His eponymously-titled debut, and to a lesser extent its follow up, 2003’s ‘Just Like Blood’ were critically acclaimed for their uncompromising and heart-wrenching beauty. McRae spun finely-weaved vignettes about the darker side of love and loss, proving himself in the process as one of the best lyricists of his ilk. Comparisons with Jeff Buckley weren’t hyperbolic; there were times, especially on tracks like ‘A+B Song’ and ‘You Cut Her Hair’ on his first record that he almost transcended the ‘Grace’ star. But it went sour very quickly. Commercial apathy, coupled with the rise of far-inferior artists like Dido and James Blunt seemed to force a career meltdown, his third album was an overly sentimental stab at the American middle market, with only flashes of the genius he possessed showing through.

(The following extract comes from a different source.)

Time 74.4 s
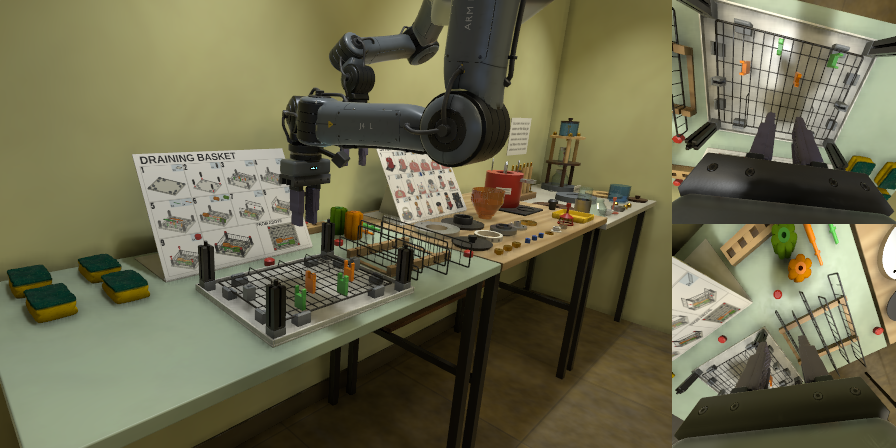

He was, in effect, selling his soul without a price. He raged consistently in live shows and on his blog about the unfairness of it all, but never quite translating this into an album worthy of his talents. In ‘King of Cards’ he may have it, but it is still short on the meaning and heart we had hoped for. Another marketing disaster, you will be lucky to have heard this had been released – it’s a disservice, because, as frustrating as Mcrae can be, this is still better than most of his peers on both sides of the Atlantic.